I think it’s more like, it costs the bank more to keep them than to donate them in exchange for a write-off, or in some cases pay to have them demolished.

In the case of the cash-for-clunkers thing, I thought that was disgusting since it was basically a mass destruction of wealth, and by reducing the supply of used cars could only make them more expensive for poor people.

This home thing is different, because we’re talking about homes that are simply not economically viable in that it would cost more to make them habitable than they’re worth.


Vader
July 28, 2011

If the homes are in fact in rotten shape, that does change the picture.


Adam G.
July 28, 2011

Shades of farmers burning oranges in the Great D.

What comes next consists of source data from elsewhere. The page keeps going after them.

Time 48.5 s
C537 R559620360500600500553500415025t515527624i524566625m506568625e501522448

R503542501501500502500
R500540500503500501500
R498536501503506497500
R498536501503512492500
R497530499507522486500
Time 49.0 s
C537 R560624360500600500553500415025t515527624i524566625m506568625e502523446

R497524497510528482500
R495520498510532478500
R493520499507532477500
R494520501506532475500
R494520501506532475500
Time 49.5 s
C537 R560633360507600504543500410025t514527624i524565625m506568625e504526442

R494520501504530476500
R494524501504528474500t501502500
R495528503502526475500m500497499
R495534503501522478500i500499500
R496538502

Though if the homes cost more in property tax and maintenance/repairs than their actual sell value, that’s different.


Bookslinger
July 28, 2011

Many are being sold for the value of the tax liens.

It’s all an adjustment. The market self-corrects when left alone.


zen
July 28, 2011

If we look at simply the amount of value owned, or even just existing, it is appearent we are making ourselves poorer, not richer. And we are doing it because of greed. It appears we are slowly digging our own grave.


Bookslinger
July 28, 2011

This is the direct consequence of congress mandating that banks give mortgages to people who otherwise didn’t qualify for mortgage loans. Thank Barney Frank, Christopher Dodd, and Teddy Kennedy.

GW Bush warned that most of those sub-prime mortgages would fail, and he was right. That was was pushed the boulder off the cliff.


zen
July 28, 2011

While there is a lot of truth to what you say, Bookslinger, what I find particularly abhorent, is that these were foreclosed homes. The bank forced people out of their homes, and then decided it wasn’t worth anything TO THEM. So they tear it down.


Adam G.
July 28, 2011

Doubtless the bank sees some value in not letting people stop paying their mortgage and still live in the home.

Also the bank may not have realized that the home was worthless until the bank took it over.

Finally, just because the home has been destroyed doesn’t mean the value of the land is gone. The land may even be worth more.


John Mansfield
July 29, 2011

Was GW Bush doing that warning before or after complaining about the unfairness of down payments keeping people from buying houses? Before and after?